I let my mind wander as I swished on a little bronzer to brighten my skin, drew on some lips in a vamp red, and mascaraed my lashes. I didn’t test the movement of my skirt in the mirror, not like I had that first night. That first night dancing, I’d worn a turban. But tonight, I French-braided my hair into three short sections, secured them together at the crown of my head, and let the rest of the hair fall in a straight sheen of midnight black to my hips. I was the same. And not the same. And Rick was gone. I’d stopped mourning, though sometimes it crept back in. Life sans boyfriend—any boyfriend—could be unexpectedly lonely. I smiled at myself in the mirror, scarlet lips and a dress that was sex on a stick.
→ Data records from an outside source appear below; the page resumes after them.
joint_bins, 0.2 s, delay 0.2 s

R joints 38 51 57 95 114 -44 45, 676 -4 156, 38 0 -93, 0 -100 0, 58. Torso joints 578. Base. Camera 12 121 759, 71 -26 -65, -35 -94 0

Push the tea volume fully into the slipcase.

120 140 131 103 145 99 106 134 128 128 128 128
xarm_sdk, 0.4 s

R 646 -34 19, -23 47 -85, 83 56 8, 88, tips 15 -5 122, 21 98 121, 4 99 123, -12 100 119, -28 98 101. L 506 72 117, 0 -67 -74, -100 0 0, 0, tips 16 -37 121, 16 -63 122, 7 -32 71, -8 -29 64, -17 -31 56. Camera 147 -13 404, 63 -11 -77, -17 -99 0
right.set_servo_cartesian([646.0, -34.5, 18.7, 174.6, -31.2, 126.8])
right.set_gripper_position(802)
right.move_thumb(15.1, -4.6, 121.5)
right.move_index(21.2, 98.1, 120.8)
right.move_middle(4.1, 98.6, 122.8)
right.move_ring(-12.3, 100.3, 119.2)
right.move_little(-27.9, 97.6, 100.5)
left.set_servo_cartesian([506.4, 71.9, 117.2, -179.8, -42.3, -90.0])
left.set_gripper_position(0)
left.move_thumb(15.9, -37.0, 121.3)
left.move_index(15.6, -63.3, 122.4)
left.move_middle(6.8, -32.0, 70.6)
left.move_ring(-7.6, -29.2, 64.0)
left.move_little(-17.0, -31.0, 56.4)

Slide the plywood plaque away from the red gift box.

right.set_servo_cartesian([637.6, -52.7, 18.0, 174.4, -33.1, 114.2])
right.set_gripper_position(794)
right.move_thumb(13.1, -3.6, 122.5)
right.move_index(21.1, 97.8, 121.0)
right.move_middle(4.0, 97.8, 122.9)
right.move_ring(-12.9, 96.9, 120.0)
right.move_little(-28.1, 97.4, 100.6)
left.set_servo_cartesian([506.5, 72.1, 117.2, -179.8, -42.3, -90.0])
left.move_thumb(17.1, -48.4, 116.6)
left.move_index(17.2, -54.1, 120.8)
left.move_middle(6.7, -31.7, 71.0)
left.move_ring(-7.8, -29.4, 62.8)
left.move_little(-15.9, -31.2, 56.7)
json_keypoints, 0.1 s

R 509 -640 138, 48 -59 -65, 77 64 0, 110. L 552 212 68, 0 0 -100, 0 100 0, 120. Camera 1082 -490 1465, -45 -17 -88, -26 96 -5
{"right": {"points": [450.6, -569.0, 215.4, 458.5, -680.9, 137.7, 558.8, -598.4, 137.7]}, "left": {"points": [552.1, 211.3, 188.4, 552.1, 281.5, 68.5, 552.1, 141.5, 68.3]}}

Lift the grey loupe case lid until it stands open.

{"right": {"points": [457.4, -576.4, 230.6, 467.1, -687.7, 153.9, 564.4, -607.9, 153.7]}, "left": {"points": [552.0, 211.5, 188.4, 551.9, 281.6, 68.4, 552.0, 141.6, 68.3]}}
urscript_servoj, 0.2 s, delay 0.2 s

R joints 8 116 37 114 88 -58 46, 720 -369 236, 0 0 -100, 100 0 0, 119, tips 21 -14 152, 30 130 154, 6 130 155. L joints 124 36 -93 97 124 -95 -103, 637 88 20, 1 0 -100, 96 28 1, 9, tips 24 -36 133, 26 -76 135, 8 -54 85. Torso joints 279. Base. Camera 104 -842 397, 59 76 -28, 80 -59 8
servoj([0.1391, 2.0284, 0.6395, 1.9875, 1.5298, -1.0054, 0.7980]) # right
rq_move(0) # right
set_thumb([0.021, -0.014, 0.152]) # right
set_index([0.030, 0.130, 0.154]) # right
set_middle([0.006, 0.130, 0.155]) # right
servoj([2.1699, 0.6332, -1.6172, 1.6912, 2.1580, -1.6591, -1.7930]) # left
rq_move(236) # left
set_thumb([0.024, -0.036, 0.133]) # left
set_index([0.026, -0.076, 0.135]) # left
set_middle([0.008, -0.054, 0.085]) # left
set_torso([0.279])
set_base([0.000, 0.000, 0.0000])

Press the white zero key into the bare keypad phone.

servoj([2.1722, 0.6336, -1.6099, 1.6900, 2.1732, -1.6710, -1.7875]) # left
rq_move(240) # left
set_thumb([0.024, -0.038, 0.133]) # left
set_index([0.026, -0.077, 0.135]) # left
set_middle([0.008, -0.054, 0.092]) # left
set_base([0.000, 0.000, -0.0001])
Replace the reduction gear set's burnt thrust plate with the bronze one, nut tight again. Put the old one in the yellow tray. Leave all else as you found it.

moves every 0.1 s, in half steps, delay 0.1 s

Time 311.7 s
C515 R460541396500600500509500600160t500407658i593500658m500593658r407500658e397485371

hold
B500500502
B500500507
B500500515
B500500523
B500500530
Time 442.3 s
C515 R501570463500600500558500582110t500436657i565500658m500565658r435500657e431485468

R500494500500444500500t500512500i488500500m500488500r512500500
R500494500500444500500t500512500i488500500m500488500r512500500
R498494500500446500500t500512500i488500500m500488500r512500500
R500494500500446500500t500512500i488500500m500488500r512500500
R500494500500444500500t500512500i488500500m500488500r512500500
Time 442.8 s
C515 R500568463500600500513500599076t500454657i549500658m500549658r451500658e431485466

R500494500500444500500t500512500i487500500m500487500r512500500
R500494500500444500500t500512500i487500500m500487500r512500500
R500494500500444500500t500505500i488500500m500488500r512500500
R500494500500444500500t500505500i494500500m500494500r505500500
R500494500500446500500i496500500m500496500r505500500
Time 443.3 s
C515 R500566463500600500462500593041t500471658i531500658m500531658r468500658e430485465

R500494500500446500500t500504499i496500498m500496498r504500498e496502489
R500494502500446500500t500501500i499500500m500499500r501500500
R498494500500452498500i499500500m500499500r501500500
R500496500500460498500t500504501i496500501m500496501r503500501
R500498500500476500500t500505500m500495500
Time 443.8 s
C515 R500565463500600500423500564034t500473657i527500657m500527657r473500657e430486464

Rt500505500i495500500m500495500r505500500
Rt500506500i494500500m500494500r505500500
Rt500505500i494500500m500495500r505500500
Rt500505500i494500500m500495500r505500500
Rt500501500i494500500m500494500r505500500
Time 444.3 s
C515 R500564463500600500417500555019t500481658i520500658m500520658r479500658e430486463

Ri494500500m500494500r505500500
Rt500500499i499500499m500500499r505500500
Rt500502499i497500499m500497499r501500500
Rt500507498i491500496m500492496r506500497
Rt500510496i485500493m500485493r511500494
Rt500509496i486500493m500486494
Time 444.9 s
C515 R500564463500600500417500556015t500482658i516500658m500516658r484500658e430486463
New beginnings often started with the broken bits and shattered pieces of the old. I was not the dumb girl I’d been a few months ago—that gal’s soul had been broken and put back together with bailing wire and duct tape. And life went on. How corny was that?
But just because I’d grown up a bit didn’t mean I’d grown stupid. I strapped on a thigh sheath with a vamp-killer and two stakes and stuck two more into my hair. I looked at myself in the mirror again and let the skirt fall slowly over the weapons. Yeah. I was still me. Maybe I was more me than ever.
The boys were talking when I opened my door, but the chatter stopped when I entered the main room and paused in the doorway. Alex nearly swallowed his tongue and managed, “Shhhh-oot,” instead of what he’d started to say.
Feeling uncertain again, I bunched my skirt with my hands and said, “Thanks.”